Difference between revisions of "Team:BIT-China/FluorescentProbesModel"

The Scatter Plot of data are demonstrated below.

From the chart, it is clear that the FOD is in proportion to the H₂O₂, only when H₂O₂ is between 0-2.5 mM. The data in the points that H₂O₂ is 5 are obviously not obeying linear model. Thus, we consider to building a linear model between 0 and 2.5mM of H₂O₂. The new Scatter Plot of this part of data is showed below.

The scatter plot witnessed a significant linearity of between FOD and H₂O₂, so we tend to use a linear model to predict and explain the results.

With the criteria of the least square, we construct following linear model

$$FOD_{i}=\beta_{0}+\beta_{1}\ H_{2}O_{2_{i}}+\epsilon_{i},\epsilon_{i} \sim N(0,\sigma^2)$$

The property of the model are demonstrated below

It is obvious that the data fits linear model well and the parameters are following

$$FOD_{i}=4752+1214.48\ H_{2}O_{2_{i}}+\epsilon_{i},\epsilon_{i} \sim N(0,425.9)$$

The data along with the fitted values of the model and the confidence interval are pictured below.
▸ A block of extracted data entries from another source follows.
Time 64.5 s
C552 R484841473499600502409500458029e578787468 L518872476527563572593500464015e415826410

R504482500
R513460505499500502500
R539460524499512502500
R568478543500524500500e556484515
We also run a residuals analysis to ensure this linear model is proper to fit the data. First, we draw histogram and QQ-plot of standard residuals.

From the histogram, the standard residuals equally drop in the two sides of zero, which means that the residuals are possibly independent. Also, the QQ-plot implies the significant normality of residuals.

The linear model we constructed validates the linearity between the concentration of H₂O₂ and the fluorescence intensity divided by the OD value, which the H₂O₂ is in the interval from 0 to 2.5mM. And we also analyzed the residuals of the model to ensure it works well. With this model, we can properly predict the output when the concentration of H₂O₂ is in certain interval.